The twin functions of subjectivation and banalisation of violence undergird the fear campaign being widely employed on the politico-cultural territory of governance. To fully carry out these two operations, the state needs to decisively intervene in society to in effect demolish the assumed barrier between state and society. This annuls the established proposition that sees the state as supra-social, a transcendent entity that is an externalisation of society.
Today the intervention of the state in society is configured uniquely so that it can exercise both individualising and totalising domination. To achieve this dual domination, statal force has to be strongly supplemented with cultural force. Statist force tends towards a totalisation of power by subjecting citizens to legal relations of power (juridification). It chaperones the ‘human herd’ as a complete collectivity by punitively policing any emergence of what Jacques Rancière calls ‘democratic life’, or extra-parliamentary activity, by confining the soul of democracy to within the concrete walls of parliament. The primary function of statist force is to produce technocratic governmentality. Poland’s repression of the judiciary through the creation of new repressive laws is a manifestation of this technocratic governmentality. These laws disallow judges from engaging in political activities or following ECJ (Court of Justice of the European Union) rulings. This implicitly allows the ruling of the tellingly named Law and Justice Party to muzzle the voices of critical judges, who can now be summarily dismissed by the disciplinary bodies of government.
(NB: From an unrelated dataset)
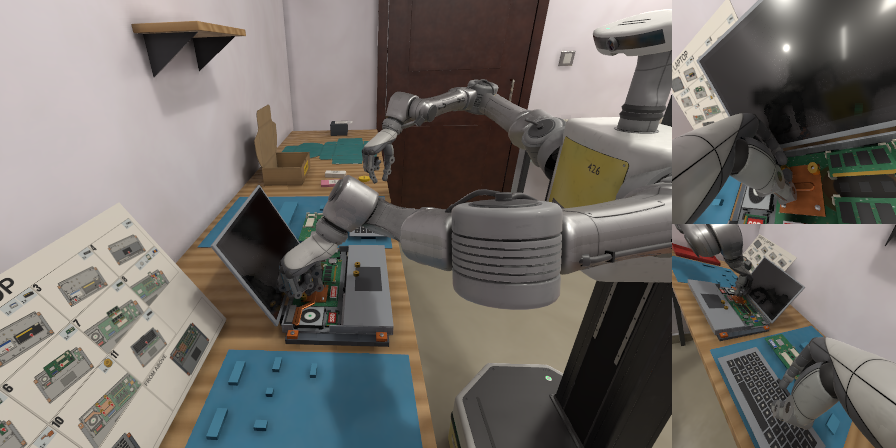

Cultural force carries out its domination on an ‘individual level’ by familiarising the individual with the cultural configuration of the community and by interpellating them as differentially positioned agents. For example, in the United States, white supremacism as a tactic of the state individualistically hegemonises community members by re-articulating their identity in a distinct manner that reduces them to enthusiastic ethno-nationalists who are passively devoted to the policies of the state. Instead of a complete cultural consensus or homogeneity, the product of this reductive re-articulation is an uneven mechanism of cultural concurrence that constrains heterogeneity.
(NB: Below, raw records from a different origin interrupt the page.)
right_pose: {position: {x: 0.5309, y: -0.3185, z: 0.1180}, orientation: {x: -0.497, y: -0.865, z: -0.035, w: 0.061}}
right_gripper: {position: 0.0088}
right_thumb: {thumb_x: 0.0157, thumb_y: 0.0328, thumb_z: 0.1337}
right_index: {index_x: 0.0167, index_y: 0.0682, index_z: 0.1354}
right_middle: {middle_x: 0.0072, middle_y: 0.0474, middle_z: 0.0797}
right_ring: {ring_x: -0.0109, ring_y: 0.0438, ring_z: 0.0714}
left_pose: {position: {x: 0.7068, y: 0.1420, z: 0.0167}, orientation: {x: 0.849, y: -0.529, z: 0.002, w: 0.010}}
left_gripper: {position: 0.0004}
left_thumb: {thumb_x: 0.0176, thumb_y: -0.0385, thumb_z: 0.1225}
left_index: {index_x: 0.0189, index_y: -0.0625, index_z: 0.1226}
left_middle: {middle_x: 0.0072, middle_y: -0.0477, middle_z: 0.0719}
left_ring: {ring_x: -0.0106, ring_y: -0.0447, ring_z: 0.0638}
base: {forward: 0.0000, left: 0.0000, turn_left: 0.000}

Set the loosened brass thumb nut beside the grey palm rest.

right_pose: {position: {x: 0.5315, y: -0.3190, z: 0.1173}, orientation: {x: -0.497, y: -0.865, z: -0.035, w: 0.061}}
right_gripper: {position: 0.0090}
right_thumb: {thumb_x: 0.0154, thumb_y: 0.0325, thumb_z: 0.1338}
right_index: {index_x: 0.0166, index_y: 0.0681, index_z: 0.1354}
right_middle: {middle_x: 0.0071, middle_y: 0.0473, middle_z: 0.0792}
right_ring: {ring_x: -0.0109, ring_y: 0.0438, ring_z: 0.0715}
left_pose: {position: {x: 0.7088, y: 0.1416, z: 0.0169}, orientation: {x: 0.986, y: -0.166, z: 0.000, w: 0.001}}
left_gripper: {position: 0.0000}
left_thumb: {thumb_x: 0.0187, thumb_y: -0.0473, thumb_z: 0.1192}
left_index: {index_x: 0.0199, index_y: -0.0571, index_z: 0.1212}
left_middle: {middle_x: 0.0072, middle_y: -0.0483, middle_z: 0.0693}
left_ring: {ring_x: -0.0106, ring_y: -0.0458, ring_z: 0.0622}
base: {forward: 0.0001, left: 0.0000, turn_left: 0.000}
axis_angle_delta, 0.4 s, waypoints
With the combinatorial power of totalising statism and individualising cultural conformism, ‘cultural statism’ anchors its source of domination in a widespread feeling of fear. Cultural statism does not aim to consensually dominate the individual through a hegemony based upon a balance of consensual and coercive power. Rather, it builds a power solution where coercive power is predominant, effectuated through fear.
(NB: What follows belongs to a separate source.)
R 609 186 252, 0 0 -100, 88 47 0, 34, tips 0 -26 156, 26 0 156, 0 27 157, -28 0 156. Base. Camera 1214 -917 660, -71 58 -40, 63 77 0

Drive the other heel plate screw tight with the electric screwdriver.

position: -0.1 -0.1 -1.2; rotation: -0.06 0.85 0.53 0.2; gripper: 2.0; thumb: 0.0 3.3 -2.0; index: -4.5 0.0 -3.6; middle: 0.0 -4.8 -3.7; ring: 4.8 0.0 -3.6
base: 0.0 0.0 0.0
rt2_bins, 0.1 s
This form of ‘domination based upon fear’ indicates an atavistic return to a colonial form of power that Ranajit Guha calls ‘dominance without hegemony’. Cultural statism can be called dominance without hegemony because it coerces people rather than consensually subjugates/rules them, and fails to construct a power structure that uses normalising power. This internal weakness is an inherent part of present-day governmental architecture where right-wing populism is prevalent. Right-wing populism is innately contradictory since it, according to Guha, ‘symbolically wages an anti-elitist struggle but materially supports the market mechanisms’. It is in part due to this fundamental contradiction that it has to deploy violent measures to perpetuate its existence and silence critics.
However, the fear mechanism of cultural statism could be exploited by progressive forces to democratically strengthen the governmental fabric. Power machinery based upon fear rather than hegemony is more fragile because it indicates the absence of any collective will governing the people and betokens that they have still not been ideologically intertwined with the ruling dispensation. By breaking the stronghold of fear, a legitimacy crisis may be accelerated wherein the state’s tyrannical if tenuous hold may be fractured. Since present-day states are similar to colonial states that practised coercion, the experiences of anti-colonial struggle might be used to inspire struggle against today’s emerging state form. Among the various ideas of anti-colonialism, the active role of intellectuals and the courage of the people are the democratic features needed in today’s world.